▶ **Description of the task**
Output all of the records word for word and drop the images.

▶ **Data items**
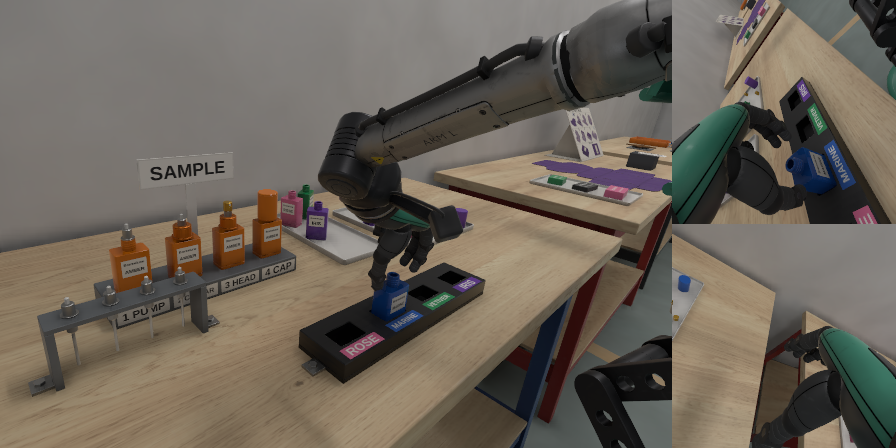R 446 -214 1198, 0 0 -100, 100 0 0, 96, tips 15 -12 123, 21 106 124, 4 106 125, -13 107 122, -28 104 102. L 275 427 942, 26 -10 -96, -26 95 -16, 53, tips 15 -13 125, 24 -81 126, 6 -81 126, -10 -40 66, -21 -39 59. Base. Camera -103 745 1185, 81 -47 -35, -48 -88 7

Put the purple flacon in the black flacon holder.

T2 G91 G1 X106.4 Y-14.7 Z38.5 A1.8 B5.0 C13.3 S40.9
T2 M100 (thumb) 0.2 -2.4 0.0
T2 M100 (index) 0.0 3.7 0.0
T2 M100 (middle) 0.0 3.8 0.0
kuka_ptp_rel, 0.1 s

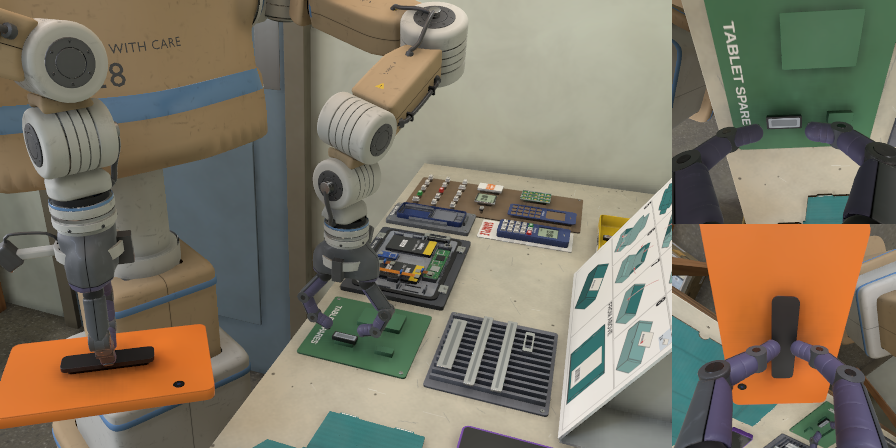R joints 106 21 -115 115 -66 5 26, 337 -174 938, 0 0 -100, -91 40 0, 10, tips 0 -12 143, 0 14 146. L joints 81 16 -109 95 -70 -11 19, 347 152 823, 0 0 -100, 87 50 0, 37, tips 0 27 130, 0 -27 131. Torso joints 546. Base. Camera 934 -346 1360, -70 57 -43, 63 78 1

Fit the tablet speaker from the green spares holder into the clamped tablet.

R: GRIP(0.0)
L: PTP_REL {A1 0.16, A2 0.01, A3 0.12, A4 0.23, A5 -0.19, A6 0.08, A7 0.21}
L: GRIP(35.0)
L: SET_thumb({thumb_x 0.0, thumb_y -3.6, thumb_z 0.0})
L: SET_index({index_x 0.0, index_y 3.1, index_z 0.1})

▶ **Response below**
R 446 -214 1198, 0 0 -100, 100 0 0, 96, tips 15 -12 123, 21 106 124, 4 106 125, -13 107 122, -28 104 102. L 275 427 942, 26 -10 -96, -26 95 -16, 53, tips 15 -13 125, 24 -81 126, 6 -81 126, -10 -40 66, -21 -39 59. Base. Camera -103 745 1185, 81 -47 -35, -48 -88 7

Put the purple flacon in the black flacon holder.

T2 G91 G1 X106.4 Y-14.7 Z38.5 A1.8 B5.0 C13.3 S40.9
T2 M100 (thumb) 0.2 -2.4 0.0
T2 M100 (index) 0.0 3.7 0.0
T2 M100 (middle) 0.0 3.8 0.0
kuka_ptp_rel, 0.1 s

R joints 106 21 -115 115 -66 5 26, 337 -174 938, 0 0 -100, -91 40 0, 10, tips 0 -12 143, 0 14 146. L joints 81 16 -109 95 -70 -11 19, 347 152 823, 0 0 -100, 87 50 0, 37, tips 0 27 130, 0 -27 131. Torso joints 546. Base. Camera 934 -346 1360, -70 57 -43, 63 78 1

Fit the tablet speaker from the green spares holder into the clamped tablet.

R: GRIP(0.0)
L: PTP_REL {A1 0.16, A2 0.01, A3 0.12, A4 0.23, A5 -0.19, A6 0.08, A7 0.21}
L: GRIP(35.0)
L: SET_thumb({thumb_x 0.0, thumb_y -3.6, thumb_z 0.0})
L: SET_index({index_x 0.0, index_y 3.1, index_z 0.1})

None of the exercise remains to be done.